今週はマッキーのニューアルバム「悲しみなんて何の役にも立たないと思っていた。 」がヘビーローテーションです。10年来のファンですから、もちろんでございます。

マッキーは「たとえ話」が素晴らしくうまいんですよね。何かしらの思いや感情を伝えるとき、マッキーは誰もが日ごろ使っている普通の言葉を、日常的でありふれた場面とセットで、さりげなくそっと出してくるんです。それは実はものすごくテクニカルでセンシティブな言葉なんですけど、あまりに普段着の格好をしていて、しかも音楽が超ポップ。だからすっと入ってきてズキーーーンと来るんですよね。聴くたびに「うわーやられたー」って思ってしまいます。

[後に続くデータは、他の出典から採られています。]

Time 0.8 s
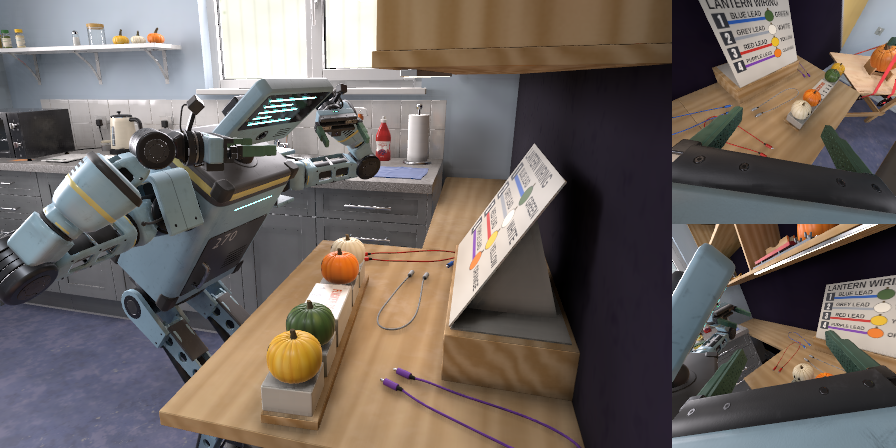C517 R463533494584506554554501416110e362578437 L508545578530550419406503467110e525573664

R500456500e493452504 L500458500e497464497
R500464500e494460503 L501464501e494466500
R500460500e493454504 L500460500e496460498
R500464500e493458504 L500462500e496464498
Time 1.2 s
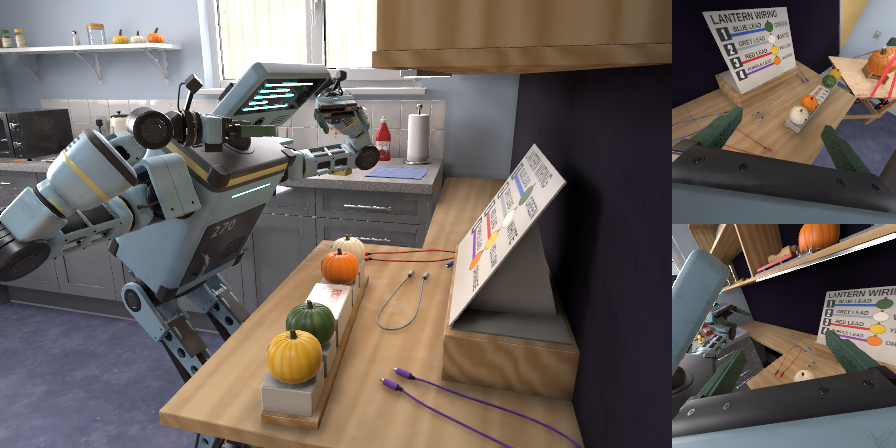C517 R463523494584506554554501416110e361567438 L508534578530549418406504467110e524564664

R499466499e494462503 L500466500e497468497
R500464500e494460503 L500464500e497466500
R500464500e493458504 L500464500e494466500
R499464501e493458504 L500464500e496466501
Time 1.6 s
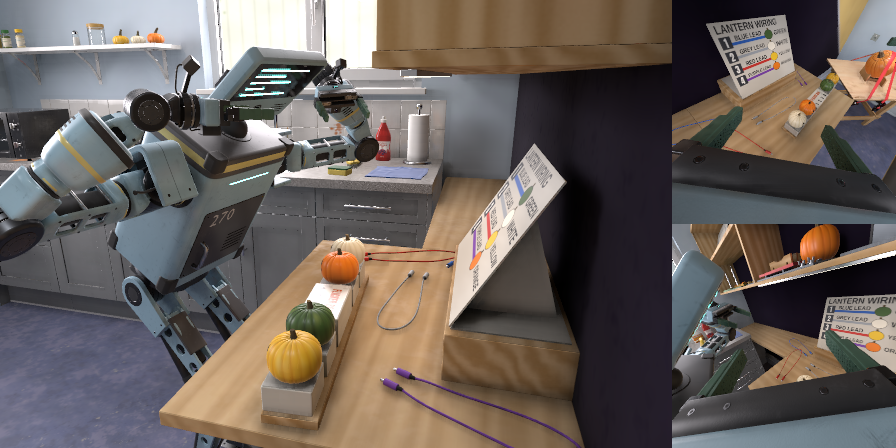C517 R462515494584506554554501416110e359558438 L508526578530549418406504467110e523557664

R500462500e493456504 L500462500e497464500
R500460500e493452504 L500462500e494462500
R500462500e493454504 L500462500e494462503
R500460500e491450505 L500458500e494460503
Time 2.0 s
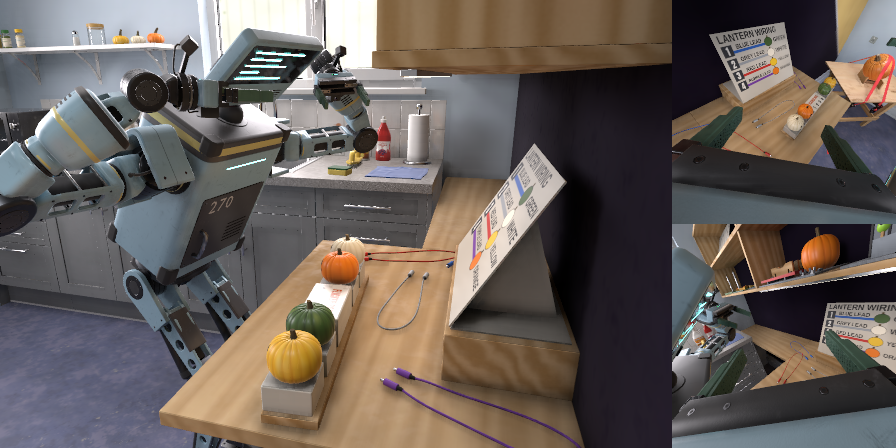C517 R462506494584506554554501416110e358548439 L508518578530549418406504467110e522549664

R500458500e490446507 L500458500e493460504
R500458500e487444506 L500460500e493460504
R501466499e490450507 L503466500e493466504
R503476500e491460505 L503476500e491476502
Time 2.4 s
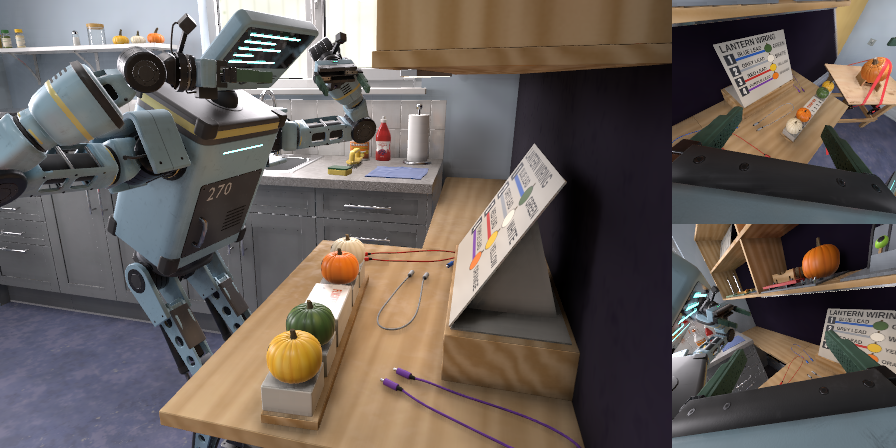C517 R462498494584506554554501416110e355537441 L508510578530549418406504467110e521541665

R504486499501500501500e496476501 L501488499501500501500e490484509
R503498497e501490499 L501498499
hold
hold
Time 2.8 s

今回のアルバムに「カイト」という歌があって、これがまた思わず口ずさんでしまうメロディーなんですが、そのサビの部分を紹介します。

向かい風をうけながら高くあがって行くカイト
追い風が吹かないことをどうか嘆かないで
君がもしも違う方へ飛んでしまわぬように
いつでも僕は君の糸をもっているから

君と僕の関係を「凧揚げ」をたとえに描いているわけです。メッセージとしてはありふれているかもしれません。でも「追い風」ではなく「向かい風」で上昇する凧に人の生き様を重ねる感性には、もう脱帽するほかないなぁと思ってしまいます。

言葉は情報を伝える記号だと考えるなら、伝わるのならどんな言葉でも構わないはずです。でも情報はそもそも伝わらないものでもあるから、言葉は生きもののように、それ本来の意味だけでなく文脈や文化や歴史や偶然を背負うことになる。そして、その言葉を発した人の思いと、受け取る人の思いがそれに混じって、情報になる。

マッキーの歌の深さは、そこをきちんとふまえられていることにあるような気がします。